Another perspective on the topic comes from Kjell Carllson, who is head of data science strategy and evangelism at Domino Data Lab.
“The ‘citizen data scientist’ (CDS) concept was invented with good intentions–to promote data, machine learning and AI literacy–but it has done more harm than good,” the former Forrester analyst writes in a recent blog piece on the Domino Data Lab website. “The pipe dream of an enterprise consisting of CDSes inevitably leads to expensive initiatives that, at best, lead to one-off insights that in most cases, have nothing to do with data science. Many companies that take this approach end up with nothing to show for it.”
Instead of trying to replace real data scientists with citizen data scientists, Carlsson wants “honorary” data scientist to help with some related data science tasks, such as data prep or data analysis. But when it comes to building the machine learning models, don’t try to replace a real data scientist with a citizen one–unless you enjoy getting calls from regulatory agencies.
“These essential, mission-critical–often regulated–models cannot, and should not, be created by anyone other than professional data scientists for the same reason that a hospital should not be staffed with ‘citizen surgeons, airlines should not rely on ‘citizen pilots, towers should not be built by ‘citizen architects,’ and your C-suite should not consist of ‘citizen managers,’” he writes.
Maybe we just need to rethink what a citizen data scientist is. Instead of functioning, in effect, as a junior data scientist, with all the responsibilities that come with being a full data scientist, perhaps citizen data scientists have a completely different set of responsibilities. That’s in effect the approach promoted by Gartner, which defines a citizen data scientist as “a person who creates or generates models that leverage predictive or prescriptive analytics, but whose primary job function is outside of the field of statistics and analytics.”
“The biggest struggle organizations face is the lack of clarity of responsibilities of a citizen data scientist,” Anirudh Ganeshan, an associate principal analyst at Gartner, says in a June 2021 blog piece on the Gartner website. “This vagueness creates hostilities among expert and citizen roles and impedes healthy collaboration and communication.”

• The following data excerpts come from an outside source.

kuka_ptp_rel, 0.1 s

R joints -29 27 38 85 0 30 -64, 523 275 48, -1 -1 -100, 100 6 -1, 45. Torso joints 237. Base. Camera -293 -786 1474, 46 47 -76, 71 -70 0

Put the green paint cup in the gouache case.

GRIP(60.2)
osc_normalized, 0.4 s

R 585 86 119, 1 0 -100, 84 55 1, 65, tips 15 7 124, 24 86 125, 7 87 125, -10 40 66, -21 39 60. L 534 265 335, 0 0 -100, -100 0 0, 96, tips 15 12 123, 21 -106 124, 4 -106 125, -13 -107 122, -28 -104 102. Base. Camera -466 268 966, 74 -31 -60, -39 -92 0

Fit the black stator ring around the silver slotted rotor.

While citizen data scientists may be able to help with some data prep and data analysis tasks, it should be done under the watchful eye of a real data scientist, who have the required mathematics and statistics training to avoid bad outcomes, Ganeshan says.
“Citizen data scientists must not work in isolation,” he says. “Citizen data scientists should not leverage self-service data science platforms in a siloed manner. Instead, they should participate in the development process with the expert data scientist who will eventually be responsible for validating those models before moving them into production.”
While schools have ramped up their data science education and training, there is still a substantial gap between supply and demand for data scientists. It’s tempting to try to replace expensive and hard-to-find data science unicorns with folks with the “citizen” title. Thu has a word of advice on that: don’t.
“If you want to build a good model, the last place you want to cut cost is on the data science side,” he says. “Because if you don’t prepare your data, prep your data well enough from the initial level and you just have a citizen data scientist do it, you’re actually going to incur a lot more costs down the pipeline because of potentially regulatory compliance issues that you may suffer downstream.”